It’s ironic that Ben Wheatley’s Rebecca, a story about a newly-married woman who struggles to survive in the shadow of her husband’s dead first wife, wrestles to venture out of its own shadowy territory of not one but two formidable predecessors. There’s the 1938 source novel by Daphne du Maurier, of course, and on a cinematic level, the 1940 adaptation by Alfred Hitchcock remains one of the acclaimed filmmaker’s most beloved works. Wheatley’s version is sure to be forgotten in the sands of time along with countless other remakes that never managed to justify their existence in the first place.

It’s not necessarily replication that’s the problem. To call this new Rebecca a sheer facsimile feels unfair, as the film certainly brings its own style and approach to the table. But it’s still just as flimsy, thin and flat as the paper you’d pass through a fax machine, with very little substance in terms of the message that’s actually received. In the end, it all just feels empty and hollow, despite solid performances by the leading cast, particularly Lily James as Mrs. de Winter and a deliciously dedicated camp show by supporting player Kristin Scott Thomas. Armie Hammer, as tortured husband Maxim de Winter, is merely along for the ride, giving the reliable turn one would expect from the actor yet never quite reaching the levels of thematic nuance he lent to films like Call Me By Your Name.
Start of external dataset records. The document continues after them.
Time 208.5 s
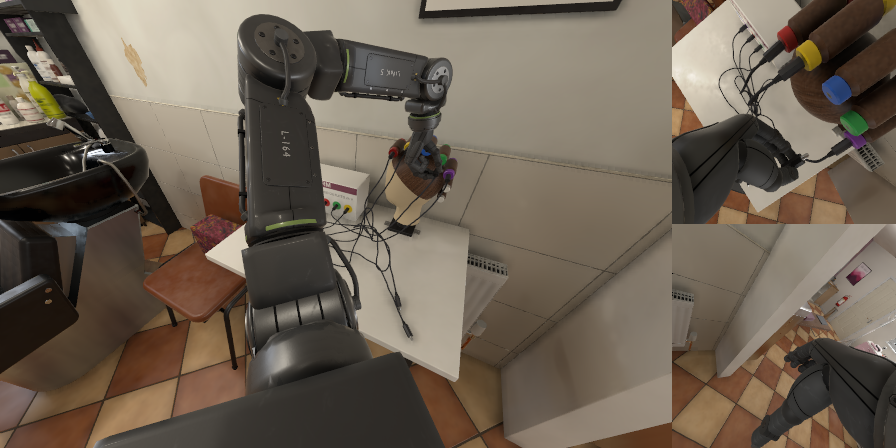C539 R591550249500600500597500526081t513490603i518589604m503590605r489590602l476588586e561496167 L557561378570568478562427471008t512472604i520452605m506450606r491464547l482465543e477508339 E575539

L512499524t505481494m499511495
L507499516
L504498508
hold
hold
The most haunting aspect of this Rebecca is its tedium and dullness, and this arises mostly through how the film is presented. Wheatley’s filmography is well-versed in horror; in fact, most of his works would fit comfortable in the genre. But the horror he executes in films such as 2011’s Kill List and 2012’s Sightseers has little in common with the gothic atmosphere that is demanded from a story like this.
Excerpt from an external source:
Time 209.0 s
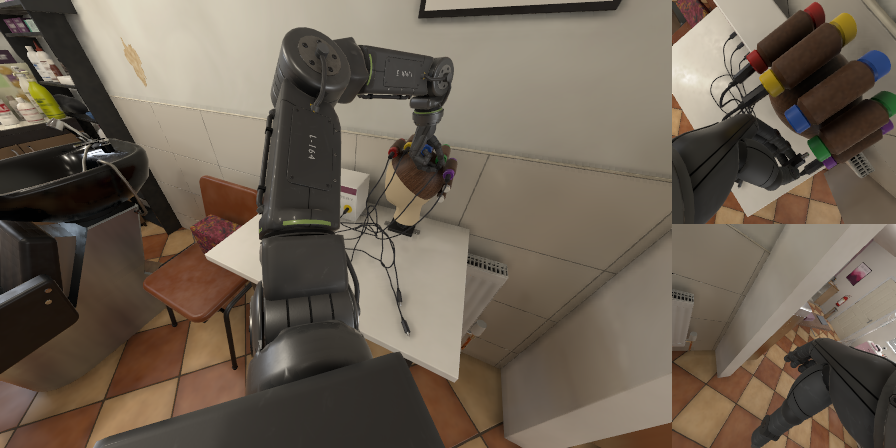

If anything feels like a copy, it’s not the plot, but rather the entire aesthetic style, as everything feels fabricated in a way that never feels authentic. One gets the sense of a filmmaker who is bored with his material rather than being entranced by it, which he should be, as this story is as richly textured and filled with opportunity as they come. So, as viewers, we can’t be blamed for simply following suit and feeding into the banality.

That’s not to say the film is without any ambition, as Rebecca has plenty to spare, but in the end Wheatley does nothing memorable that truly cements itself in the mind. Moments after the movie ends, don’t be surprised if you find it already floating away like debris in the wind. It has a heart, but it beats slowly and quietly, lulling us into a sense of calm monotony that never quite amounts to anything more than what it is — a Netflix remake that is sure to be just another flavor of the week.

One gets the sense of a filmmaker who is bored with his material rather than being entranced by it.